Toys R Us, the iconic specialist toy retailer, yesterday filed for bankruptcy protection in the US and Canada. UK stores remain trading as normal.

The business faces a number of headwinds as it copes with c. $5 Bn of historic debt alongside what is a cyclical business model and increasing competition from online competitors such as Amazon. Operating close to 900 physical stores in the US is a costly affair!

Suppliers to the business have issued serious concerns and outside of bankruptcy protection were only prepared to offer limited credit. This is crucial time for the business as it enters into the Christmas trading window as it will need to ramp up stock levels to take advantage of the festive season. A retailer cannot afford to have empty shelves at this time.

In a scenario like this it is important to understand the immediate needs of the business and whether it is worth continuing in the short term.

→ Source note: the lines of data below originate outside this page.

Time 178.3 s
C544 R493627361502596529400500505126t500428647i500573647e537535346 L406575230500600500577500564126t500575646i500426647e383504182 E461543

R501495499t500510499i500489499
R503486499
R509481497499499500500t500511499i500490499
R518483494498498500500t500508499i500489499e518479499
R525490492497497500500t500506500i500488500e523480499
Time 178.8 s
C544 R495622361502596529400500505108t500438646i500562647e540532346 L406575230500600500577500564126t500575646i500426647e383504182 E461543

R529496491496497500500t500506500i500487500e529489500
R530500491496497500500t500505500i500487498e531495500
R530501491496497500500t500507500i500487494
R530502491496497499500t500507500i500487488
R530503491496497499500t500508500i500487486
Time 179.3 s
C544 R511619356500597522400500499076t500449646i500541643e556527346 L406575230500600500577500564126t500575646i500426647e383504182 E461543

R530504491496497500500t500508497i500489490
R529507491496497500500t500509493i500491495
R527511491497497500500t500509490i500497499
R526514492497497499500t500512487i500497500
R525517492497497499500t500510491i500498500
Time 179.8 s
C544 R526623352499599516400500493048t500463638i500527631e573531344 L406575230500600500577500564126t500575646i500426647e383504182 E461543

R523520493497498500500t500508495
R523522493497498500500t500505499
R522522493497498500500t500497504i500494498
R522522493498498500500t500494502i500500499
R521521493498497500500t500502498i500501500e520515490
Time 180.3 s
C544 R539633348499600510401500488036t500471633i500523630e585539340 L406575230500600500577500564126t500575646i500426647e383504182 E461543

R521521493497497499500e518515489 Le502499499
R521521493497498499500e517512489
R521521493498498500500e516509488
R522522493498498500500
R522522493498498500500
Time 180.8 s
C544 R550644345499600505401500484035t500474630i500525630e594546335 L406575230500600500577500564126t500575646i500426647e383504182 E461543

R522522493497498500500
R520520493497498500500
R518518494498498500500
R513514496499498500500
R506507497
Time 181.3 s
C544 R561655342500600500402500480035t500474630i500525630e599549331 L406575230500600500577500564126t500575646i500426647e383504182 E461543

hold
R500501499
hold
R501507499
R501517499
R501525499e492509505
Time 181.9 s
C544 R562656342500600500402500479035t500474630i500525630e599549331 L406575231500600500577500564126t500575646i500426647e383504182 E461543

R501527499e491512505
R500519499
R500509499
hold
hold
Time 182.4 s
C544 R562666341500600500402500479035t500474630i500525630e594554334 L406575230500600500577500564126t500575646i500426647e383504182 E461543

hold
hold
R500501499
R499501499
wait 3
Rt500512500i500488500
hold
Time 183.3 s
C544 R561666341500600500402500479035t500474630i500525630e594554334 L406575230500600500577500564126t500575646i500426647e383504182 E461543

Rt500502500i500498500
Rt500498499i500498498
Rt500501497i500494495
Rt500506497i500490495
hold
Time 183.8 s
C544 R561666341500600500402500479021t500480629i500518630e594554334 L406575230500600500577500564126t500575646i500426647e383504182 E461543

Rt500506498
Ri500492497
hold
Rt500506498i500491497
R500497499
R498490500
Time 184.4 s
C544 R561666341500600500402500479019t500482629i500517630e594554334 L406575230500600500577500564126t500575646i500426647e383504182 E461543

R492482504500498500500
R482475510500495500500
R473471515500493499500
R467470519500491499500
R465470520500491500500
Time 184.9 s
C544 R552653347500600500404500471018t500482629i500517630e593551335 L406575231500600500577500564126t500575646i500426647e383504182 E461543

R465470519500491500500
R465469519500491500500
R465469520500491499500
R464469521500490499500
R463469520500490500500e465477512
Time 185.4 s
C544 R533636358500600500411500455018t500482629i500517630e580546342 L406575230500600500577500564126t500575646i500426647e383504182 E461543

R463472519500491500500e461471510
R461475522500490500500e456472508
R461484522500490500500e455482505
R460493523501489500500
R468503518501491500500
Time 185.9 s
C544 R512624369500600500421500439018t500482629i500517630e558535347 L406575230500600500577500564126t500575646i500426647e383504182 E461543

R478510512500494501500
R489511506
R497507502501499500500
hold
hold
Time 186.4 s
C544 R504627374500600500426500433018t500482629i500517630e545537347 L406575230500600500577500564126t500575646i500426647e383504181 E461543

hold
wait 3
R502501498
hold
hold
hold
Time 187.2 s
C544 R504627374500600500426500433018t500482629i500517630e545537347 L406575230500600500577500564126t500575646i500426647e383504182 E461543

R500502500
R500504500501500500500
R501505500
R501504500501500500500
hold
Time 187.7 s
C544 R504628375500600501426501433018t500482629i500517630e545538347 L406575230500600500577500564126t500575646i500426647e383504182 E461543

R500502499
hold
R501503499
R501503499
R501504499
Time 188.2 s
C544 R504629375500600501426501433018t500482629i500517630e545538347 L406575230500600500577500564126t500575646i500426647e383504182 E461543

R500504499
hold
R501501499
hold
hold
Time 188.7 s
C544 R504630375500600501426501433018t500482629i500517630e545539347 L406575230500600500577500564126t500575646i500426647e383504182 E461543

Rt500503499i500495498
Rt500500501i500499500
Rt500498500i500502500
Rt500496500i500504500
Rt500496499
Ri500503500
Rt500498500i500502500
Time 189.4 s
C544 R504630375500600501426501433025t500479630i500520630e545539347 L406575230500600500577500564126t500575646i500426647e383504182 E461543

Clearly with Christmas around the corner, signifying the businesses busiest period, it makes sense to continue trading and sufficient financial support appears to be available to get the retailer through this period.

The Chapter 11 procedure will in all likelihood be used to protect the business through this time but it will be most interesting to see what happens following the Christmas period when cash levels are at their highest.

This could well be the beginning of the end.

Toys R Us was acquired by a private equity team back in 2005 and it is likely that the crown jewels in terms of assets will have long been sold off.

When dealing with any form of business restructuring you need to seek to address and resolve the root cause of the problem. In this instance, if the business is to survive then significant changes will be required, potentially meaning the closure of a number of non performing Toys R Us stores for good.

The Chapter 11 protection will allow the breathing space for this review to take place and any required changes to be implemented.

Watch this space!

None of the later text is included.